Людские войны и союзы,
Бывало, славили они;
Разочарованные музы
Припомнили им эти дни —
И ныне, гордые, составить
Два правила велели впредь:
Раз: победителей не славить.
Два: побежденных не жалеть.
* Исключение составляют несколько страниц из мемуаров Николая Чуковского. См.: Чуковский Н. Литературные воспоминания М., 1989, с. 118-121.

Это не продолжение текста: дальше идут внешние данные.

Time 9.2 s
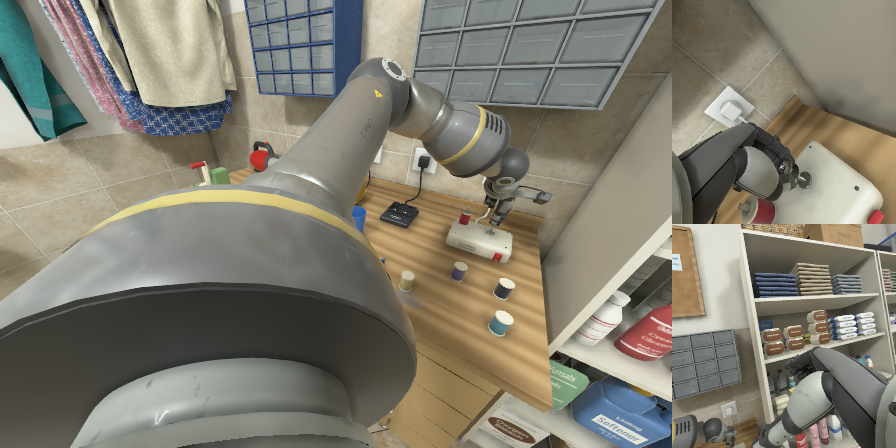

Берберова не была ни историком, ни поэтом в точном значении этих слов — она была и тем, и другим одновременно, и отчасти поэтому, в силу происшедшего в ее творчестве синтеза жанров, — чем-то высшим. От начала до конца книги невозможно отделаться от ощущения, что время в этой книге не движется, оно существует как бы сразу во всем протяжении от петербургского детства до полной творческих сил американской старости; ближайшая аналогия такого пространственно-временного построения, которая напрашивается, — «Осень патриарха» Габриэля Гарсиа Маркеса, к тому же и появились эти книги в семидесятые годы почти одновременно. Поэтому очень важен для понимания книги Берберовой эпиграф из «Макбета», где творится о «семенах времени». Проставляя его на книге, Берберова очень точно знала, зачем это делает: она указывала внимательному и (что не обязательно) доброжелательному читателю на главного героя — на время. О том же почти прямо пишет она в переиздаваемом нами «Предисловии ко второму изданию», признавая, впрочем, что эта книга «вся о себе». «Я была одна» (курсив Берберовой. — Е. В.), — пишет она обо всей своей жизни. И такой чистой гордостью веет от этих слов, что пусть язык отсохнет у того, кто упрекнет автора за них в грехе гордыни, «...жить, и особенно умирать, легче, когда видишь жизнь как целое, с ее началом, серединой и концом». Под этими словами — дата и место написания: Принстон, январь 1983.
«Как-то так вышло, — пишет она немного выше, — что мне в жизни «ничего не перепало».
Кое-что, однако, перепало. И прижизненная слава, и триумфальный визит в Россию (тогда еще, впрочем, в СССР), и больше чем десять лет жизни после того, как были написаны эти строки. И даже трехцветный флаг над Россией вместо красного: эту очень важную для эмигрантов первой волны деталь совершенно точно предсказывал в 1923 году друг берберовской молодости Владимир Набоков. Словом, всё, о чем человек ее поколения мог только мечтать.
Нина Николаевна Берберова умерла в Филадельфии 26 сентября 1993 года. Грустное настало время — время без Берберовой.
И время заново перечитать книгу, написанную почерком Петрарки.